Because a lot of her family lives in Toronto, they often seek out green spaces.
“But these parks aren’t very wild. Then, there are these ravine places in the city. So I thought, what about (telling the story) about a child like me, who was allowed to roam. As long as we came home for the meals, or we could hear our mother’s voice, it was all right for us to explore the trees and fields.”
Following his passions
When it came to finding inspiration for his latest book, writer David Silverberg needed to look no further than his two creative passions: medicine and philosophy.
The Charlottetown neurologist was inspired to combine these in Awareness Motivation: Insights from the Tao Te Ching for the Medical Arts. He has taken the 81 verses of the Tao, a Chinese philosophy book and written commentaries on each of them.
“Besides organizing these verses into a nice flow I also tried to apply the insights of the Tao Te Ching into the practice of medicine. “It’s a brief volume but it takes on the infinite,” says Silverberg. (The Night-Coloured Pearl: A Taoist Adventure, The Divorce of Buddy Figaro)
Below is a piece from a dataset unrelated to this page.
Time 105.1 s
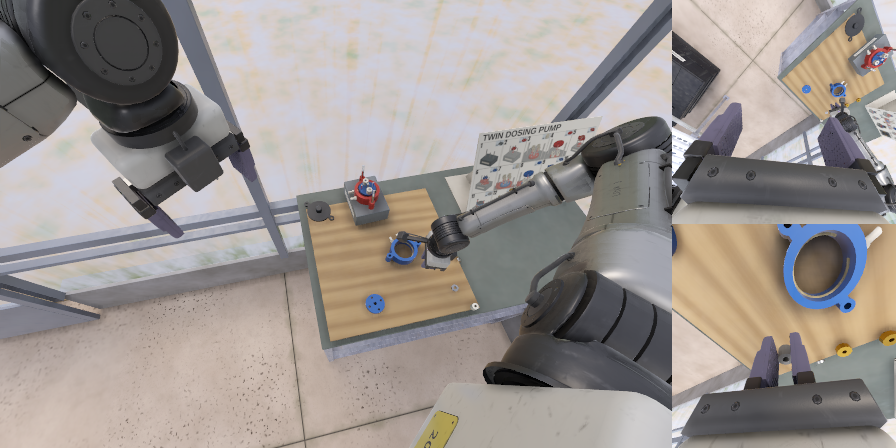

For example, Verse 16 talks about the importance of having an open mind, one that treats others with fairness and compassion. It also talks about nature and the cycle of life.
“When we are faced with the loss of something, that thing becomes more precious to us. Although death is not exactly the same as loss of a thing, it’s the loss of life that makes life so precious,” states Silverberg in the commentary.
Published by ChiAM Books, the 120-page volume is illustrated by another David Silverberg.
“When I started practising neurology in New Brunswick, I became friends with David, the artist who at the time was living in nearby Sackville. He was kind enough to provide pictures for the covers of my first two books and was even more generous for this one.”Favourite Island books
AT A GLANCE
- Premier Robert Ghiz: Left Arm Missing, Left Leg Missing, Unfit For Service: The Life and Times of Daniel J. MacDonald by John H. Brehaut.
- Opposition leader Olive Crane: I am an Islander by Patrick Ledwell.
- Charlottetown Mayor Clifford Lee: Right Place, Right Time by Bruce Rainnie
- Green party leader Peter Bevan Baker: Cornelius Howatt: Superstar! by Harry Baglole and David Weale.
- Confederation Centre chief librarian Tina O’Brien Leggott: Right Place, Right Time by Bruce Rainnie.
- Confederation Centre reference librarian Gary Ramsay: I is for Island: A P.E.I. Alphabet by Hugh MacDonald and Brenda Jones.